Jade Close

Personal information
- Nickname: Ruby
- Nationality: Australian
- Born: 18 October 1987 (age 38) Wagga Wagga, New South Wales

Sport
- Sport: Field hockey
- Event: Women's team
- Team: Retired

Achievements and titles
- Olympic finals: 2012

= Jade Close =

Australian field hockey player

Jade Close (born 18 October 1987) is an Australian field hockey player. She plays club hockey for the NSW Arrows in the Australian Hockey League. She is a member of the Hockeyroos and has had 87 caps for the team. She was selected to represent Australia at the 2012 Summer Olympics.

==Personal==
Close, nicknamed Ruby, was born on 18 October 1987 in Wagga Wagga. She is from Penrith, New South Wales. She lives in Perth, Western Australia because the national team trains there. When not training with them, she stays at home with family in Penrith. She was a ball girl at the 2000 Summer Olympics during the Hockeyroos' gold medal match.

Close is currently the Assistant Pathways Manager for Hockey NSW.

==Field hockey==
Close is a striker, who started playing the sport because her sister's team needed an extra player. She plays for the NSW Arrows in the Australian Hockey League, wearing jersey number 4. Her hockey sponsors include Mazon (Just Hockey) and Lawrence & Hanson.

===National team===
Close made her national team debut at the European Tour 2010. When the Hockeyroos got new coach Adam Commens in January 2011, she was one of four players identified to aid in developing the national side. As of 21 June 2012, she had 87 caps with the Australia women's national field hockey team.

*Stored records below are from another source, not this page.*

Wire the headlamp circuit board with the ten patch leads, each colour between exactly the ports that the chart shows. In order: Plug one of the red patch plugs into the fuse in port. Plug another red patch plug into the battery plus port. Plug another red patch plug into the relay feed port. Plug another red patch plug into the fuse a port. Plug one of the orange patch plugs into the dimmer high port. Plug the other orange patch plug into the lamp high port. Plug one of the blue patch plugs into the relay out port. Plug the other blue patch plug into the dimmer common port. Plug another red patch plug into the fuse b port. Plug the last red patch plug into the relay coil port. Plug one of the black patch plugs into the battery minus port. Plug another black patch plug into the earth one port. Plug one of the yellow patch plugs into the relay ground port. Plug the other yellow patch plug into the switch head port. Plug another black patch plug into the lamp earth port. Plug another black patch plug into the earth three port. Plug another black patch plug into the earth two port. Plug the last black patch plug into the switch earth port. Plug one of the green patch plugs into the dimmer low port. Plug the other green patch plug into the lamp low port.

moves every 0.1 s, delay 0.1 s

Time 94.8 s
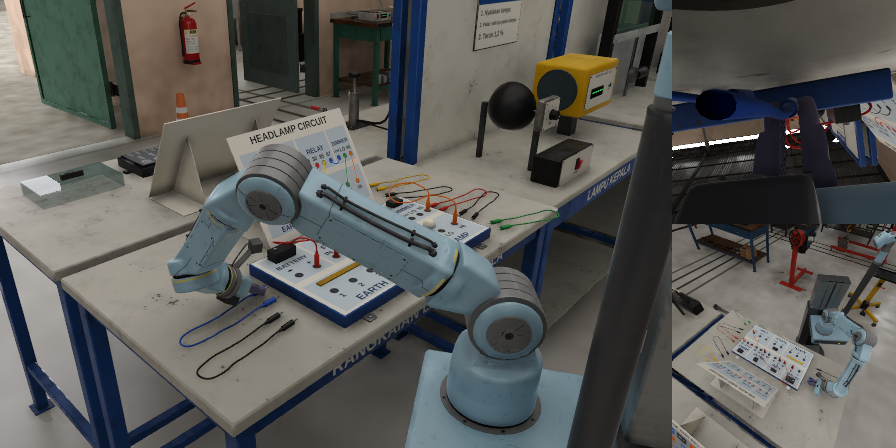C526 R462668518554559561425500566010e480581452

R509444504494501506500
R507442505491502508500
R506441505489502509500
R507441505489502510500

In June 2012, Close played in the Investec London Cup. She played in Australia's 1–4 loss to the Netherlands.

Close was named to the Australia women's national field hockey squad that will compete at the 2012 Summer Olympics, making her debut as a twenty-four-year-old. In preparation for the Games, she participated in a four-week Perth-based training camp in June and July 2012. She and her team-mates were scheduled to leave for the London Games on 17 July.